Jumlah Kasus Menurun, Belanda Menghapus Sebagian Besar Aturan Penggunaan Masker 

Polisi memblokir jalan saat berlangsung unjuk rasa menentang pembatasan yang diterapkan untuk menekan laju sebaran virus corona (COVID-19) di Rotterdam, Belanda, Selasa (26/1/2021)- Foto Dok Ant

AMSTERDAM – Penggunaan masker, sebagian besar tidak akan diharuskan lagi di Belanda. Sementara, pembatasan lainnya akan mulai dilonggarkan pada pekan depan, setelah terjadi penurunan kasus COVID-19 di negara tersebut.

Perdana Menteri, Mark Rutte menyebut, sebagian besar pembatasan kapasitas juga akan dihapus mulai 26 Juni, selama masyarakat dapat menjaga jarak setidaknya 1,5 meter. “Ini momen istimewa. Sering saya berdiri di sini untuk mengatakan kepada anda, apa yang tidak dapat anda lakukan. Namun sekarang kita dapat berfokus pada apa yang mungkin,” ucap Rutte, dalam sesi jumpa pers, Jumat (18/6/2021) waktu setempat.

Tidak ada batasan baru yang ditetapkan, untuk jumlah tamu di toko, bar dan restoran, selama mereka bisa menjaga jarak aman. Atau menunjukkan bahwa mereka telah divaksin atau hasil tesnya negatif. “Kami dapat mengharapkan musim panas yang indah. Namun kita masih perlu waspada. Banyak terdapat ketidakpastian menjelang musim gugur. Anda setiap saat bisa ditikam dari belakang oleh varian baru,” ujarnya

Masyarakat masih perlu menggunakan masker di angkutan umum dan di bandara, di mana aturan menjaga jarak tidak memungkinkan.
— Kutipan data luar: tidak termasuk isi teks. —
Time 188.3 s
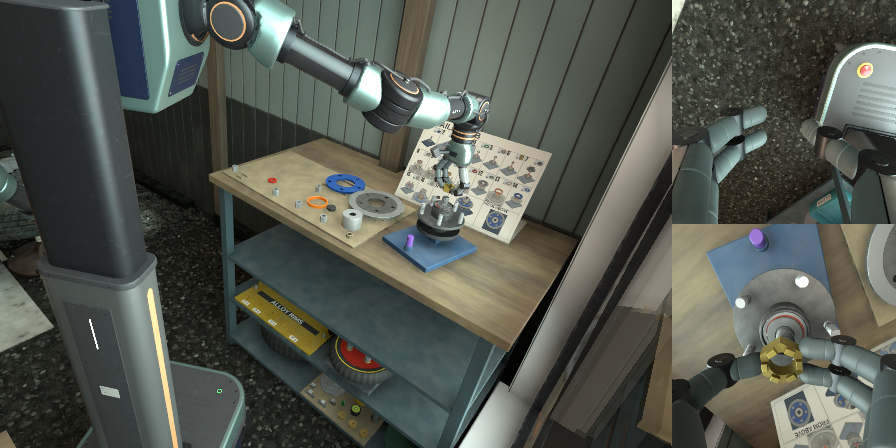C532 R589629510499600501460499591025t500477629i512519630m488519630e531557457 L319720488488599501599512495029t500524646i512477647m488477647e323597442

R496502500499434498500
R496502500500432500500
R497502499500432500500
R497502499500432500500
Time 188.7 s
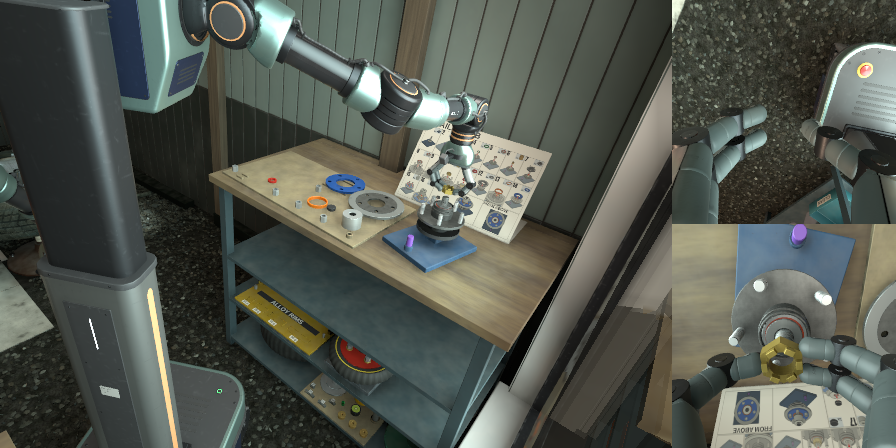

Infeksi COVID-19 di Belanda menyentuh level terendah, selama sembilan bulan terakhir. Hal itu dialami dalam beberapa hari belakangan, saat laju vaksinasi dipercepat. Awal Juni, otoritas mengizinkan bar dan restoran kembali beroperasi.

Hingga Jumat (18/6/2021) waktu setempat, sekira 13 juta dosis vaksin telah diberikan di negara berpenduduk 17,5 juta jiwa tersebut. Pemerintah mengatakan, sedang berencana menyuntikkan setiap orang dewasa di Belanda dengan setidaknya satu dosis vaksin pada pertengahan Juli ini. Saat ini Belanda mencatat, hampir 1,7 juta infeksi COVID-19 tercatat di Belanda, dengan lebih dari 27.000 kematian. (Ant)

Lihat juga...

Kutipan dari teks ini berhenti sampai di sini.